現場で作業道づくりに精を出されている皆さんに朗報です。


出版元(全林協)のホームページから引用します。

本書は、「壊れない道づくり」のための現場従事者、技術者に必携の一冊です。
 
著者は、現場の先頭に立って、35年間にわたって、道づくり(設計・施工・管理)を実践してきました。
 
本書では、著者と社員(清光林業株式会社)が、日頃の道づくりの実践や経験から得た知見、技術ノウハウ、工夫などを整理・集約し、たくさんの写真とイラストでわかりやすく紹介しています。
というわけで、これまで道づくりの本て全林協から結構でてるのね。


僕の手元には実際に5冊すべてありますが、ぶちゃっけ今回紹介する岡橋さんの本が一番分かりやすいです。

大橋さんの本はなんか難しいんですよ。
路網計画の段階で疲れてしまう感じ。

もちろん今回の本でもルート選定について詳しく書かれていますが、現場作業員目線なのでとても分かりやすいです。
もしかしたら岡橋さんと同じ吉野で作業道をつけているからかもしれませんが。。


湯浅さんと酒井さんの本は、これまで実際に道づくりを行っている人がギモンに思っていることなどを解決してくれる本だと思います。
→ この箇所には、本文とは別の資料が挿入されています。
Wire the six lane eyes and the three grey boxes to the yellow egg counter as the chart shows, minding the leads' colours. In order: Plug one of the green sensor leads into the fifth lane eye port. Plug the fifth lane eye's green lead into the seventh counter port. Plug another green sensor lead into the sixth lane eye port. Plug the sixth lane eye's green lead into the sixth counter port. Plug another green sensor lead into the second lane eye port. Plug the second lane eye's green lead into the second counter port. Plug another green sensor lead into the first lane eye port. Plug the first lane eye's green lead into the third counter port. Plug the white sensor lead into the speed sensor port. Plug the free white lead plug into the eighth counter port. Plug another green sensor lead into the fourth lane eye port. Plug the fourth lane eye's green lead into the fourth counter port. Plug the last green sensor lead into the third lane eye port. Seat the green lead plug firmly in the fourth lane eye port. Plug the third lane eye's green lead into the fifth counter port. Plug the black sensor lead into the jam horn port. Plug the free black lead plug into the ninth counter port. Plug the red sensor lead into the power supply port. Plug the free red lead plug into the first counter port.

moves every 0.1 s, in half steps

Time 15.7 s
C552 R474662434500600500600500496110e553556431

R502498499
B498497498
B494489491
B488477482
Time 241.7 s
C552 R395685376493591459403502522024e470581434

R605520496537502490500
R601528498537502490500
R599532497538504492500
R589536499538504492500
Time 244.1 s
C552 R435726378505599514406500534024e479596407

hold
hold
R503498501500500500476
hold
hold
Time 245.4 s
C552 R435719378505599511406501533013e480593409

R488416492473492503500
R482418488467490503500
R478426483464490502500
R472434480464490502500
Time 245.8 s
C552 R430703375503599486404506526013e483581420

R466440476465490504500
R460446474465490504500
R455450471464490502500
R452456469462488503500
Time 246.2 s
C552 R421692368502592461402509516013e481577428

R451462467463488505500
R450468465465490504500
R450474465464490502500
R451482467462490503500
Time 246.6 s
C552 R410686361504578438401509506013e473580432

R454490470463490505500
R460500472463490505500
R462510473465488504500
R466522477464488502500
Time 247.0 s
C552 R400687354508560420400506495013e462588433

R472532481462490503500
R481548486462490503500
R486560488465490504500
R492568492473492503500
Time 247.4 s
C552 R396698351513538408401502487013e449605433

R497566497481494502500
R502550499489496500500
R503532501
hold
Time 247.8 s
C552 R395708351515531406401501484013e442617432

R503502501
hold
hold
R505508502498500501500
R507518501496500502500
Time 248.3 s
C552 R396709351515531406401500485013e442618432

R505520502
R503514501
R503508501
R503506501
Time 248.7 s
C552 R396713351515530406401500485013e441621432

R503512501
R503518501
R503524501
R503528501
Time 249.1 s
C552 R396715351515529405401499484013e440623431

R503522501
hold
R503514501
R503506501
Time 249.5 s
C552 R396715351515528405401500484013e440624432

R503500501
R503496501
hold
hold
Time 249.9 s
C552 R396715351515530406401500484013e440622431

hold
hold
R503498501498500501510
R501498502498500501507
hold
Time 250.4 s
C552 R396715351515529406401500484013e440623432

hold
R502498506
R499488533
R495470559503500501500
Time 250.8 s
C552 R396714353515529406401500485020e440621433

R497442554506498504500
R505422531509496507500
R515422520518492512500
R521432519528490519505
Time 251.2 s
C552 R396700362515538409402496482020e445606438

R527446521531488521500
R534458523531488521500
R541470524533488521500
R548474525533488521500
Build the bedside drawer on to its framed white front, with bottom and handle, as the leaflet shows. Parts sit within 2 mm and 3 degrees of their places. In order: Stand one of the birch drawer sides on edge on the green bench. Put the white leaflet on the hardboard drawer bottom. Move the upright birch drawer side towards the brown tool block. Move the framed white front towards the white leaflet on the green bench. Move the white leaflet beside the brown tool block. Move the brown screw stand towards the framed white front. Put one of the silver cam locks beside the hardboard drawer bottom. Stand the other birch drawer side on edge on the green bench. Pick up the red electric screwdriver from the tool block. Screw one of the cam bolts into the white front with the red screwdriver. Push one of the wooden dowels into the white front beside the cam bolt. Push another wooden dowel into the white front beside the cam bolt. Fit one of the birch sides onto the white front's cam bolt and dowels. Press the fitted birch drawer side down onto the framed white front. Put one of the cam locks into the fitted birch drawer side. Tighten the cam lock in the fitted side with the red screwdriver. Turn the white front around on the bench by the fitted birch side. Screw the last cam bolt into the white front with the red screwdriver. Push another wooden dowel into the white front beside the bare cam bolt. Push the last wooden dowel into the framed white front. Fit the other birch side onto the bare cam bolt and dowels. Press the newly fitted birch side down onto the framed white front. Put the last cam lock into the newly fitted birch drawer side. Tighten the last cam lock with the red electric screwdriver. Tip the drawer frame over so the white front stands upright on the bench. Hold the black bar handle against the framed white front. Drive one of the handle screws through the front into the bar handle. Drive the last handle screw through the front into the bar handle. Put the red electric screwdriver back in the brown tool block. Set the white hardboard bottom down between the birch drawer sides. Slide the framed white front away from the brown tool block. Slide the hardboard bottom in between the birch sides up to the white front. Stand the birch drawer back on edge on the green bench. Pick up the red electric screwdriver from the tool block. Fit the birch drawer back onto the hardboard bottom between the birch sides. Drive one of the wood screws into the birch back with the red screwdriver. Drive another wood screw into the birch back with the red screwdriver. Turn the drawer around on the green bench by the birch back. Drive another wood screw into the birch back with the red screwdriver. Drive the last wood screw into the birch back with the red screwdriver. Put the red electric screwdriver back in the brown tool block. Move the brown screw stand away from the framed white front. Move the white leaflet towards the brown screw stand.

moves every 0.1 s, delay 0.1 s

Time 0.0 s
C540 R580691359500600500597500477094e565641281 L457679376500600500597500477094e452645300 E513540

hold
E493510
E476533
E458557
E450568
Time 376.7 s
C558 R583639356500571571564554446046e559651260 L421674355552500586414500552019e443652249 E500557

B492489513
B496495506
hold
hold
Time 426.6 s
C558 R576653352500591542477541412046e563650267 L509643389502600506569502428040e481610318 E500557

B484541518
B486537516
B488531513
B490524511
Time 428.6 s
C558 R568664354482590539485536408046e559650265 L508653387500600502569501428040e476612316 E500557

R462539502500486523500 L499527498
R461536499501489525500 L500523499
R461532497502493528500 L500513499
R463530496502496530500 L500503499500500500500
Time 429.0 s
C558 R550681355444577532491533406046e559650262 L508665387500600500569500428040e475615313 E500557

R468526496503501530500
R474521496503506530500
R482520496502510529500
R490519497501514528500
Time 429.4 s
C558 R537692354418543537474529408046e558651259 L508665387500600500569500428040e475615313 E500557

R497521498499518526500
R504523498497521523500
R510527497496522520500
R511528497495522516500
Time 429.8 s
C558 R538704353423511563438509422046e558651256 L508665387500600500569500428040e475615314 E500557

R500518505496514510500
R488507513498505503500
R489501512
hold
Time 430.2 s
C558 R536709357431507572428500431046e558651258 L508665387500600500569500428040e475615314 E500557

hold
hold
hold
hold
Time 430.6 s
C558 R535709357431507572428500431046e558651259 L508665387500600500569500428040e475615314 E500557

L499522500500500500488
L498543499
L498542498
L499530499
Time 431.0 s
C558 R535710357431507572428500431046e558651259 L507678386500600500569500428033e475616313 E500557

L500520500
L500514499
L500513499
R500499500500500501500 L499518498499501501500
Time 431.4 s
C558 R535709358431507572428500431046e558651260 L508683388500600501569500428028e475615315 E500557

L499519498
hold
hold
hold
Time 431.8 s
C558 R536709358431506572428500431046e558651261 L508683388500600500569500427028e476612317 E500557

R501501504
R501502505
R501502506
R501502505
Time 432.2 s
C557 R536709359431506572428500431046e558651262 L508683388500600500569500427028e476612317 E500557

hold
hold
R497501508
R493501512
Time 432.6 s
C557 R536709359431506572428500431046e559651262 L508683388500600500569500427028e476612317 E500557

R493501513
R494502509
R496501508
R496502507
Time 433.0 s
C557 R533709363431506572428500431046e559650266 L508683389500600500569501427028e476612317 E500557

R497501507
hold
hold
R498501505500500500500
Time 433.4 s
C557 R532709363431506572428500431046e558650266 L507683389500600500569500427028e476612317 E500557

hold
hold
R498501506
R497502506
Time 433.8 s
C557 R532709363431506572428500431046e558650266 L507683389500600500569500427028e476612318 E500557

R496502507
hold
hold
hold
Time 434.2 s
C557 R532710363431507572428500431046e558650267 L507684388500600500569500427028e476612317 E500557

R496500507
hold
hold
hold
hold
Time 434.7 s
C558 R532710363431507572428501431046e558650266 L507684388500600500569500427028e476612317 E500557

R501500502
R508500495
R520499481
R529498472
正直、大橋さんと岡橋さんの共著の本よりも、今回紹介した本の方が分かりやすいです。
わかりやすいというか読みやすいというか、より実践的というか。

今回の本、道づくりのレシピみたいな感じですもん。
これが全国どこでも通用するかは僕には分からないのですが、どこかとっつきにくさのあった類書とは一線を画すことは間違いないですね。

ぜひ手に取ってみてください。
名著だと思います。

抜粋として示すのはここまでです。